By EMMA HOPKINS-O’BRIEN

WASHINGTON, D.C. — The USDA recently made changes to its Livestock Risk Protection Insurance Plan (LRP) that it says will improve coverage and risk management for beef cattle producers.

LRP allows cattle producers to insure between 70-100 percent of the projected price of their cattle and is based on feeder cattle futures prices, depending on cattle sex and weight. The program is targeted toward cow-calf, stocker, and feedlot operations.

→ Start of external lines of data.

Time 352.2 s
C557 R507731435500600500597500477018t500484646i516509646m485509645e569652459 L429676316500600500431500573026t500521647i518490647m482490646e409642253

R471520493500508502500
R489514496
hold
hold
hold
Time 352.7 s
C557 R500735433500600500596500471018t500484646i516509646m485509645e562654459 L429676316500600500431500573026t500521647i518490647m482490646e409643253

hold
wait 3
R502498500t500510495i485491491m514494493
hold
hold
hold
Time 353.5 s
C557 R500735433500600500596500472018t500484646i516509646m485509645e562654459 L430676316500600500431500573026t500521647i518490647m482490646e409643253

The following updates were made to address frequent complaints that the program was too expensive and that its coverage options did not correspond to the months in which producers were selling their livestock:

•Increased LRP subsidy from 13 percent for all coverage levels to a range from 20-35 percent based on the coverage level selected

•Updated the Chicago Mercantile Exchange trading requirements to allow for more insurance endorsement lengths to be offered for producers to purchase

•Increased per-head and annual head limits – fed cattle and feeder cattle: 3,000 head per endorsement and 6,000 head annually

Andrew Griffith, an extension economist and assistant professor in agricultural and research economics at the University of Tennessee, is well-versed in the original LRP program, having completed research on it with his colleagues just a couple years ago.

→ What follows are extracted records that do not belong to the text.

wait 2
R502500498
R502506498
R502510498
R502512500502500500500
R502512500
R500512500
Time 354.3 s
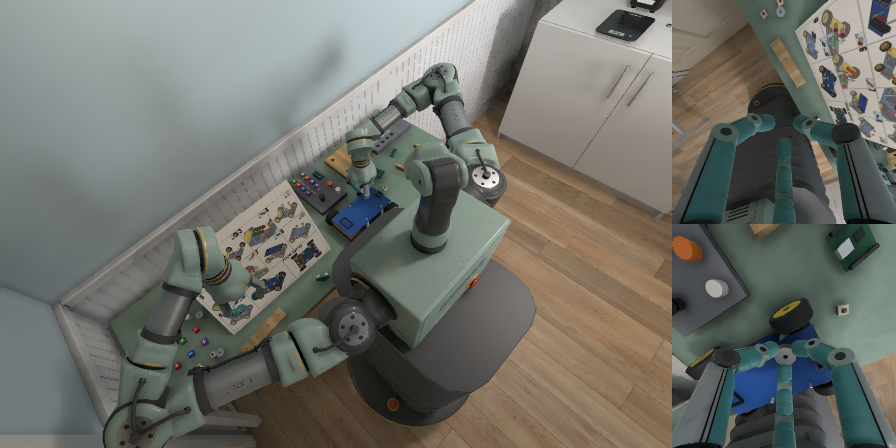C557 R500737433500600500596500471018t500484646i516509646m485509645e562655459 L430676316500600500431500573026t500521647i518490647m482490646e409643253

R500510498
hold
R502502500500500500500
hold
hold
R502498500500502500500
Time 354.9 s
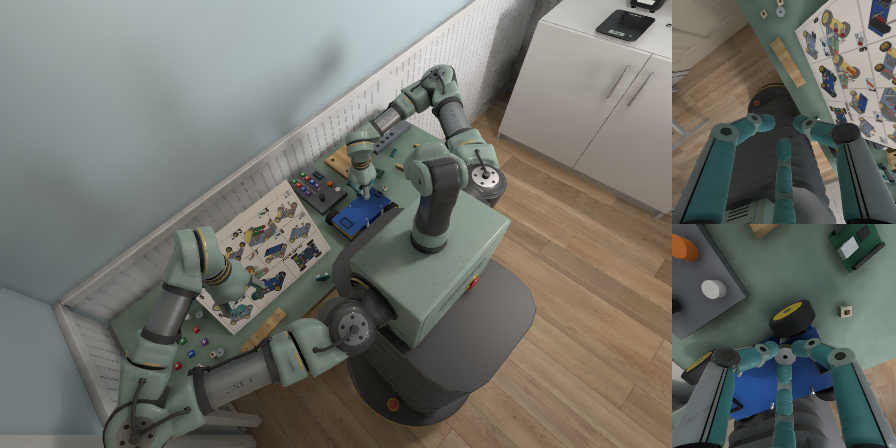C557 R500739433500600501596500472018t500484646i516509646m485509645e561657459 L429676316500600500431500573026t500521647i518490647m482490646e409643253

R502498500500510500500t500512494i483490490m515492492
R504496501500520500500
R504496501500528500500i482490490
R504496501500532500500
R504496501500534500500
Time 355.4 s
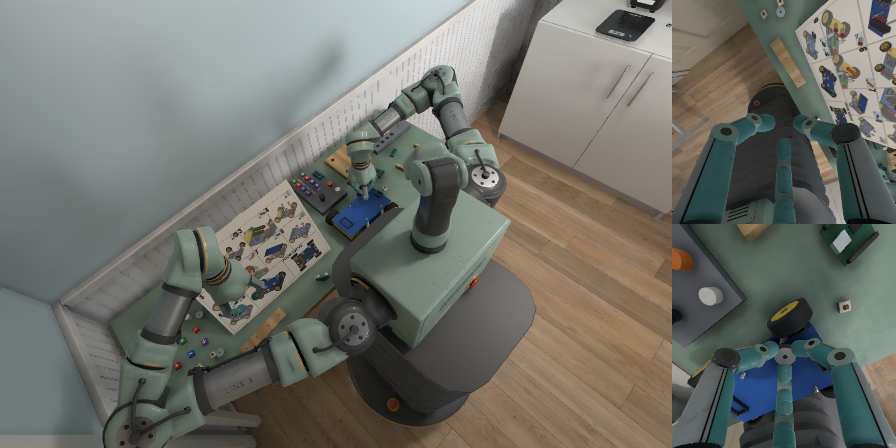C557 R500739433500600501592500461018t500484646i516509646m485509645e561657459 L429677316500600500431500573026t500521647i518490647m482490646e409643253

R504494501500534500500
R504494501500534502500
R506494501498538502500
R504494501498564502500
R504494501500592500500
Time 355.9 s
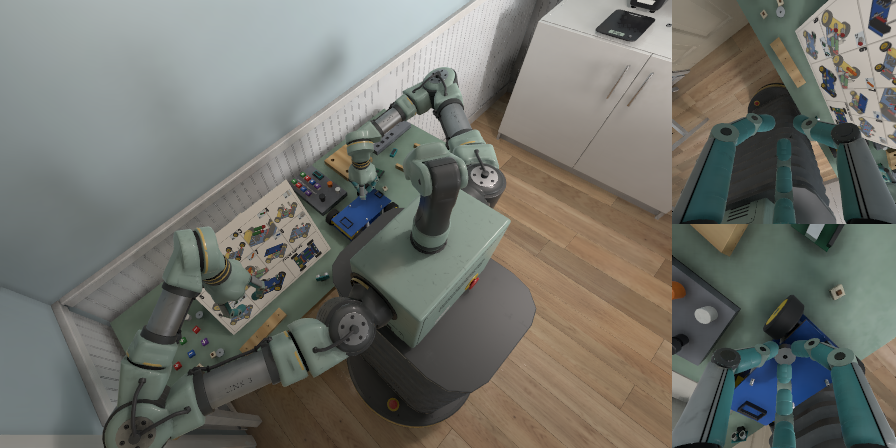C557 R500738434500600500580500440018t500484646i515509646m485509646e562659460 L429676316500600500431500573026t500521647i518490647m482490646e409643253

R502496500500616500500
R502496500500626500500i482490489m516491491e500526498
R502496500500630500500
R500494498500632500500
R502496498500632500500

In that study, his group found LRP was not a very useful option for feeder cattle producers in Tennessee due to the cost incurred by farmers. Of the changes to LRP, Griffith believes increased subsidy has the most potential of being helpful to farmers.

“The change that will be most beneficial to producers will be the increased governmental subsidy and the increased number of offerings,” he said. “This will make the insurance product more affordable to producers and provide alternatives that a producer may find reasonable for setting a price floor.”

Glynn Tonsor, professor of agricultural economics at Kansas State University, said the changes could enhance the appeal of the program.

“The changes in premium subsidy rate and volume eligible for coverage will enhance appeal of the LRP program,” he said. “Anything that reduces the out-of-pocket cost and increases the volume of coverage available will increase enrollment.”

In terms of the increase in animals allowed to be covered under the new rule, Griffith said the changes may not be what most producers are looking for. “The increase in number of animals covered may make a difference for a few producers across the nation, but it will not influence many producers at the feeder cattle level, as many of these producers marketed fewer than the maximum in the previous program max,” he said.

“It is also not likely to influence many large producers, as they have the ability to use futures and options, which have more flexibility when managing risk. Thus, many of these producers should be using futures and options.”

Griffith said the highlight of the changes is the increased subsidy.

“Our research showed that the program was cost-prohibitive because the insurance was expensive and very unlikely to ever pay an indemnity,” he explained. “I doubt it will assist producers from the standpoint of facing tight margins. Anytime the cost of a risk management alternative is reduced, it does require re-evaluating the program and its use in an operation.”

Similarly, Tonsor is not positive the changes will be enough to actually increase enrollment in LRP.

“What is hard to know is exactly how many more animals will be enrolled, “ he said. “To know that, a focused study would have to be conducted, and I am not aware of one that has.”

All in all, though the changes are a step in the right direction, Griffith said he is hesitant to call them improvements.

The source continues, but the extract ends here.